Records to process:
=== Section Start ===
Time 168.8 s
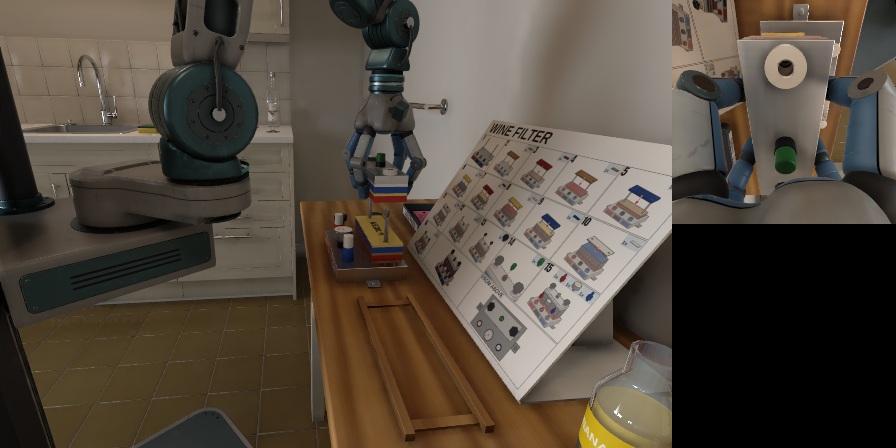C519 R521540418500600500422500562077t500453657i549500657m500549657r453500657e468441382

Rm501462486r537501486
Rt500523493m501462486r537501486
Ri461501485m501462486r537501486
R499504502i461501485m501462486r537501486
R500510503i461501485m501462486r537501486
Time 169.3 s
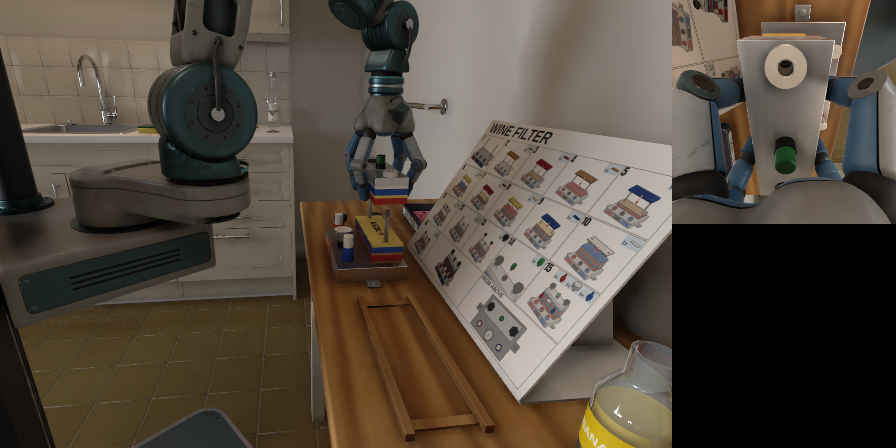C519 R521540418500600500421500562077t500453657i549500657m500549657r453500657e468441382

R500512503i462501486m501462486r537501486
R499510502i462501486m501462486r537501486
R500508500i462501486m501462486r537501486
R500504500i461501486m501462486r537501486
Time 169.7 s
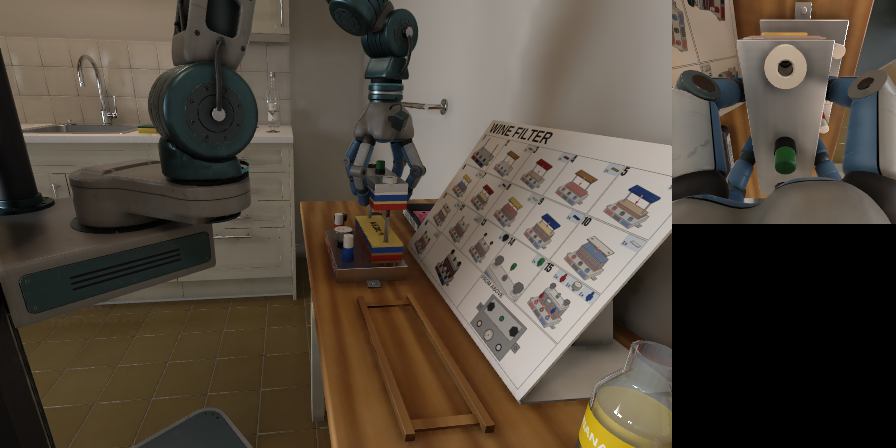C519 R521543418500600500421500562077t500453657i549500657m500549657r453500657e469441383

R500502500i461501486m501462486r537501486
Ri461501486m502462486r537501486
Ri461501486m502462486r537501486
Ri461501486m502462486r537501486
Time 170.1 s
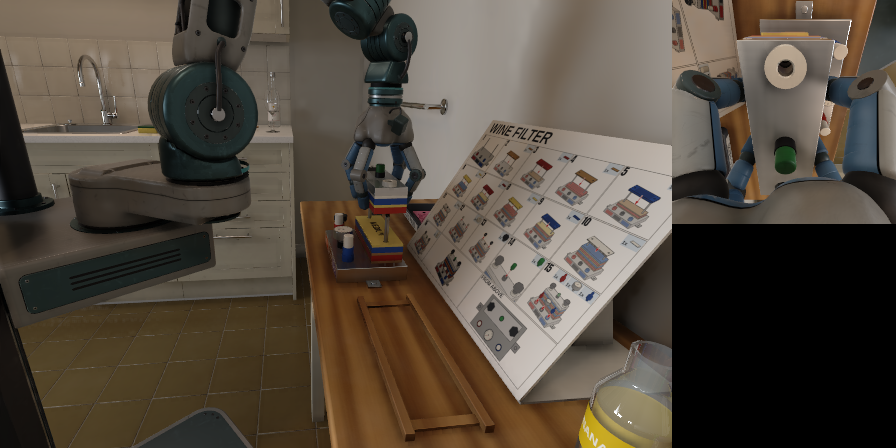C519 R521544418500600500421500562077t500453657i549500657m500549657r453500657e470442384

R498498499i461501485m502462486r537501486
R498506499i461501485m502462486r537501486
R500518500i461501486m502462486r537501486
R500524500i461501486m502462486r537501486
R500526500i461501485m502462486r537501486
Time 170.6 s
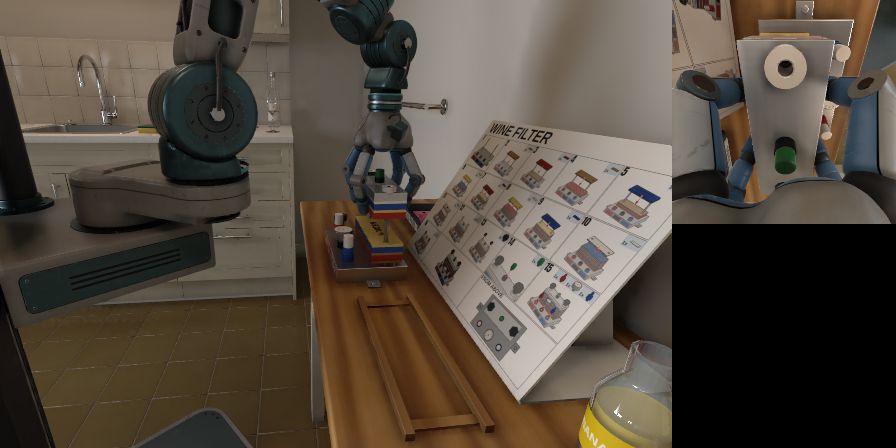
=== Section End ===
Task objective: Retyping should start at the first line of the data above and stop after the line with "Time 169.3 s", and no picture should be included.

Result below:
Time 168.8 s
C519 R521540418500600500422500562077t500453657i549500657m500549657r453500657e468441382

Rm501462486r537501486
Rt500523493m501462486r537501486
Ri461501485m501462486r537501486
R499504502i461501485m501462486r537501486
R500510503i461501485m501462486r537501486
Time 169.3 s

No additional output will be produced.